Exchange coupling–mediated broken symmetries in Ta <sub>2</sub> NiSe <sub>5</sub> revealed from quadrupolar circular photogalvanic effect
Harshvardhan Jog, Luminita Harnagea, E. J. Melé, Ritesh Agarwal
Abstract
In low–electron density materials, interactions can lead to highly correlated quantum states of matter. Ta 2 NiSe 5 , an excitonic insulator (EI) candidate, exists in a novel broken-symmetry phase below 327 K, characterized by robust exchange interaction and electron-lattice coupling. We study this phase of Ta 2 NiSe 5 using the quadrupole circular photogalvanic effect (QCPGE).

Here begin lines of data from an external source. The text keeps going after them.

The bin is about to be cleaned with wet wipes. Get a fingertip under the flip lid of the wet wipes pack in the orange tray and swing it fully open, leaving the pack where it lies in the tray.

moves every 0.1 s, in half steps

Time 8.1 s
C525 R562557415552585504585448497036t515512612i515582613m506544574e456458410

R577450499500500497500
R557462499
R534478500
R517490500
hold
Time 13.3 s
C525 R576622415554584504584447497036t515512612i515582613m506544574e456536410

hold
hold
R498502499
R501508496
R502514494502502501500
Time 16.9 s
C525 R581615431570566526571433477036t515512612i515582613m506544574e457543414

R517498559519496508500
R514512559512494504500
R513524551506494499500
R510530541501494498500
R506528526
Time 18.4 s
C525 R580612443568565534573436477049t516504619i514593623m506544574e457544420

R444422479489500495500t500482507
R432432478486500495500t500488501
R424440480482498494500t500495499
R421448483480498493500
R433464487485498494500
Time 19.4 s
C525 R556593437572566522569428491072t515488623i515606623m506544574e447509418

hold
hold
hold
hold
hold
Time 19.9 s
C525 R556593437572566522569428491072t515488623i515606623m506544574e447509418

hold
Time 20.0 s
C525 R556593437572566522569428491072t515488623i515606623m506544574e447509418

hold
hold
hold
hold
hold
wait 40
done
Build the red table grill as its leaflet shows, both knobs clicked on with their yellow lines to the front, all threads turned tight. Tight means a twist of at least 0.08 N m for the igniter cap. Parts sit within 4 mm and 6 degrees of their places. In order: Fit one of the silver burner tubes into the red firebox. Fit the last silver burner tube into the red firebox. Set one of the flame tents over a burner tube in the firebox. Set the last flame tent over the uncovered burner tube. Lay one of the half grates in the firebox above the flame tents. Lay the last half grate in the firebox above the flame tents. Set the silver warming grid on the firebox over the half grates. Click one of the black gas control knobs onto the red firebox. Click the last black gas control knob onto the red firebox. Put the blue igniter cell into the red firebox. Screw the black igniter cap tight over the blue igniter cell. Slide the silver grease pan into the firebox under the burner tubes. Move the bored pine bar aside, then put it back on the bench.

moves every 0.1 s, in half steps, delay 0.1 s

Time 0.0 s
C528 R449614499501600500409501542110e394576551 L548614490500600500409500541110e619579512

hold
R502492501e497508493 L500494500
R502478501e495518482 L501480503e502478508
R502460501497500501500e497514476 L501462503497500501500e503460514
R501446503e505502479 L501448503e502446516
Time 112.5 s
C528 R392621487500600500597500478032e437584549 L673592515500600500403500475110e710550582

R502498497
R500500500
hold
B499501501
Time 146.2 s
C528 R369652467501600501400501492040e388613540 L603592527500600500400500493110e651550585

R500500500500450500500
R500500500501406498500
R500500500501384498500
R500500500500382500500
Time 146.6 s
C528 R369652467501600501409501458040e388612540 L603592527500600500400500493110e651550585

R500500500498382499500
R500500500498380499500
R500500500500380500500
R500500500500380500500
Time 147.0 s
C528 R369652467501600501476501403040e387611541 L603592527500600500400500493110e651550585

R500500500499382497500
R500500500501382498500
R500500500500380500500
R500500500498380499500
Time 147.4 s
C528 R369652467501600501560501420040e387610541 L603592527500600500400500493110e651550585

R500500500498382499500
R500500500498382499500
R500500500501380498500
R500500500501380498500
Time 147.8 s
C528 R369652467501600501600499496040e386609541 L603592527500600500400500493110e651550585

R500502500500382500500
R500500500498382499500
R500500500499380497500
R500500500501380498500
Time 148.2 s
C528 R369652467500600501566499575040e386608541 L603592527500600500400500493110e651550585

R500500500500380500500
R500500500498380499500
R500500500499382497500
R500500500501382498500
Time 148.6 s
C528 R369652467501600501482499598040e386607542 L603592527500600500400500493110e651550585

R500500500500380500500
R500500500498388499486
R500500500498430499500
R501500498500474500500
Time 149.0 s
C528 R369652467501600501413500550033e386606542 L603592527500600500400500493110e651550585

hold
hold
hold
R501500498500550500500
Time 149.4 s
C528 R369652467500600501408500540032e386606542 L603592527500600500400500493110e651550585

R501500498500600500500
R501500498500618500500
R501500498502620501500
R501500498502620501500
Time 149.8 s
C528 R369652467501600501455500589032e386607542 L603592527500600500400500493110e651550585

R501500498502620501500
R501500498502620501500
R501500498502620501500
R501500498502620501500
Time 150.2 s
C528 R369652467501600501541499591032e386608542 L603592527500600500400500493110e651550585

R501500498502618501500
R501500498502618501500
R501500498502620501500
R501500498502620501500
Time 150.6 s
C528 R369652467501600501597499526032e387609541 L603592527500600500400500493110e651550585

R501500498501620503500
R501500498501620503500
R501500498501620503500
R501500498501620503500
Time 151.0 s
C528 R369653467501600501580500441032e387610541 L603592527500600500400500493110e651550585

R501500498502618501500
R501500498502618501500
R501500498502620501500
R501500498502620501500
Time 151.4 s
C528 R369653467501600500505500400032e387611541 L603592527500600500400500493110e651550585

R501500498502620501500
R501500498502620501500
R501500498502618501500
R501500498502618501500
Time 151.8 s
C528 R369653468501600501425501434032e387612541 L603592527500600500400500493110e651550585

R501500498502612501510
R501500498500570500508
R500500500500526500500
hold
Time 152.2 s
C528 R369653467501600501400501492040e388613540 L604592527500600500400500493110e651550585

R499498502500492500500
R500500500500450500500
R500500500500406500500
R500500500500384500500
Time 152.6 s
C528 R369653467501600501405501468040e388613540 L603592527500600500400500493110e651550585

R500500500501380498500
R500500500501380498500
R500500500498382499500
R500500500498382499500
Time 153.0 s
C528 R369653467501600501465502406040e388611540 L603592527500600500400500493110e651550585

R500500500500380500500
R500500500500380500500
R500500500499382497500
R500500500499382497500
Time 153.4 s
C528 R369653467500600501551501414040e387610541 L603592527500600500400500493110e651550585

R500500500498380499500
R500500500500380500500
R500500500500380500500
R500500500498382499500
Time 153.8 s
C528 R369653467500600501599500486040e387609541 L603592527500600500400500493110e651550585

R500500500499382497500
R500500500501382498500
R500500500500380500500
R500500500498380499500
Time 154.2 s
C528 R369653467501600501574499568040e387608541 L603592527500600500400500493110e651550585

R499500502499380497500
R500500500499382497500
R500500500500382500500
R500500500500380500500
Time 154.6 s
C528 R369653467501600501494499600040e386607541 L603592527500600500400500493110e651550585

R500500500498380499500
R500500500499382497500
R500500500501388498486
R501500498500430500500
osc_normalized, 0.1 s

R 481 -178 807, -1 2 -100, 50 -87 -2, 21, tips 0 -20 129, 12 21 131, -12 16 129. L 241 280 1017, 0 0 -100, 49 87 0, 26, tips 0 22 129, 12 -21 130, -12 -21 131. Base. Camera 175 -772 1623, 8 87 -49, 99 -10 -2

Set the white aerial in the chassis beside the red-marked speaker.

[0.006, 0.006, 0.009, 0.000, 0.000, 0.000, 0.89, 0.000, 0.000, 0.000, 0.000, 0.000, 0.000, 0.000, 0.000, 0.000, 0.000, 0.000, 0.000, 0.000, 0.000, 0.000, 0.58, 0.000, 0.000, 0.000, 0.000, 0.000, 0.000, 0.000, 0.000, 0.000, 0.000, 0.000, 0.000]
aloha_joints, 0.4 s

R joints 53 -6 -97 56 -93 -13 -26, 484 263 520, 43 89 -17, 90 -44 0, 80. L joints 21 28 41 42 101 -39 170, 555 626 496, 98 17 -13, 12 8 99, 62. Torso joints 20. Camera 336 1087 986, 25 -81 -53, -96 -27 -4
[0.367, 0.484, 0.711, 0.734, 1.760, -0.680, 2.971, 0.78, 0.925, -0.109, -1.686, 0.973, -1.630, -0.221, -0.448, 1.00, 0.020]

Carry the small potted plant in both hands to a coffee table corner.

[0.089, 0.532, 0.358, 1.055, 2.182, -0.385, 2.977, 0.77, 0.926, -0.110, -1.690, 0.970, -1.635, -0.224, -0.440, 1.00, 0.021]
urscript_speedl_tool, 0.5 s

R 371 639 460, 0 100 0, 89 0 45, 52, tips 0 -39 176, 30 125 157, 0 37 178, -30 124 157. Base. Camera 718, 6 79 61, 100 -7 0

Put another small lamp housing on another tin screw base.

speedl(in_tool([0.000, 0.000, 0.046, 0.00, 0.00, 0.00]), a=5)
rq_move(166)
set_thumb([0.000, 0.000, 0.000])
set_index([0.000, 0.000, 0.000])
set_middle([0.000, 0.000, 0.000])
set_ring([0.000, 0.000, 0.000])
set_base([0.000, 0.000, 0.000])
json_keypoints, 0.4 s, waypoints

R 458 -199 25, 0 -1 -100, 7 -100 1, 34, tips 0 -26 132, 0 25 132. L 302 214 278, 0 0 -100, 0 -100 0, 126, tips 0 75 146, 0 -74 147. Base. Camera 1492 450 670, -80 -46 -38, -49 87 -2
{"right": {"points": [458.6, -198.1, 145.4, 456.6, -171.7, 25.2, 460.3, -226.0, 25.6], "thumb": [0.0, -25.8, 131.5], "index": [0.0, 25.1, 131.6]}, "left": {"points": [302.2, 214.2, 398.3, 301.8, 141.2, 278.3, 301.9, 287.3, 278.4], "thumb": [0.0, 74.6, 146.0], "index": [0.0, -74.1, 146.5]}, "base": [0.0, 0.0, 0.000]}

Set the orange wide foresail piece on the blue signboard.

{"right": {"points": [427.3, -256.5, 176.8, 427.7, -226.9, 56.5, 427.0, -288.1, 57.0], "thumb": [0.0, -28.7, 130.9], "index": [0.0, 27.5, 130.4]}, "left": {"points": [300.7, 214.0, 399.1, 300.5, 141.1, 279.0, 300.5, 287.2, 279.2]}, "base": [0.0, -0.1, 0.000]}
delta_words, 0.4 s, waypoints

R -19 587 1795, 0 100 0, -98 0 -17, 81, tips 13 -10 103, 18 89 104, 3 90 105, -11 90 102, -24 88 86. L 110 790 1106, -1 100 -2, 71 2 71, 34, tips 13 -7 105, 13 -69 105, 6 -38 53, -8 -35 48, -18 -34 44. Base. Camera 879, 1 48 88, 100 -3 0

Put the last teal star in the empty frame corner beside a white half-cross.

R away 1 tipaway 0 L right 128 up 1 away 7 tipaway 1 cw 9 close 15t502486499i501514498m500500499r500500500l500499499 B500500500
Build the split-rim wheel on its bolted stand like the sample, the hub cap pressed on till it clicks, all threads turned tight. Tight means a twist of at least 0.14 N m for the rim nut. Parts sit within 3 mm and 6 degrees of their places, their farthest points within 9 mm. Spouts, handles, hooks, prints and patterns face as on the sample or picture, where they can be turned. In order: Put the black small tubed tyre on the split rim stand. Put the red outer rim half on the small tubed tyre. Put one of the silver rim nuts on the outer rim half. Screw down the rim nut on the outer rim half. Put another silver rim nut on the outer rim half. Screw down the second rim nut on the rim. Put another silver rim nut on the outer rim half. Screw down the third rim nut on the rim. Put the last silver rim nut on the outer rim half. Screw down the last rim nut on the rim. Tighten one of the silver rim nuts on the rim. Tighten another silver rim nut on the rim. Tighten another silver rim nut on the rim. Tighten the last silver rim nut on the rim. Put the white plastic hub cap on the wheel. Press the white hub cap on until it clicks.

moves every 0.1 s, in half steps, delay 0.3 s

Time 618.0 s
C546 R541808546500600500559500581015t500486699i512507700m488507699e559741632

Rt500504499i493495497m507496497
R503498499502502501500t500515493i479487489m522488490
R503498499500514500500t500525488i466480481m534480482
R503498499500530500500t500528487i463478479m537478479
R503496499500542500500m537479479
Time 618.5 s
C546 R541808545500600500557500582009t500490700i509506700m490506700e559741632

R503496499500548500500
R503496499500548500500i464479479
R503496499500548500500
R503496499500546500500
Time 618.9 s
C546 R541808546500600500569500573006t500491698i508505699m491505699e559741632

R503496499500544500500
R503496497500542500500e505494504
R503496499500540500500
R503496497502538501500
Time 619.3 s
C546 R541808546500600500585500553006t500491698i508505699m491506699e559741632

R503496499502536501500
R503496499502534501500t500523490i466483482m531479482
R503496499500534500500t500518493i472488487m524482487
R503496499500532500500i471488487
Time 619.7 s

Light-matter interaction in Ta 2 NiSe 5 mediated by electric quadrupole/magnetic dipole coupling produces helicity-dependent DC response even with centrosymmetry, making it particularly sensitive to certain other broken symmetries. We show that the exchange interaction in Ta 2 NiSe 5 can lead to a triclinic structure with a broken C 2 symmetry. Our results provide an incisive probe of the symmetries of the low-temperature phase of Ta 2 NiSe 5 and add new symmetry constraints to the identification of a strongly correlated EI phase. The high sensitivity of QCPGE to subtle symmetry breaking in centrosymmetric systems will enable its use in studying other complex crystalline systems.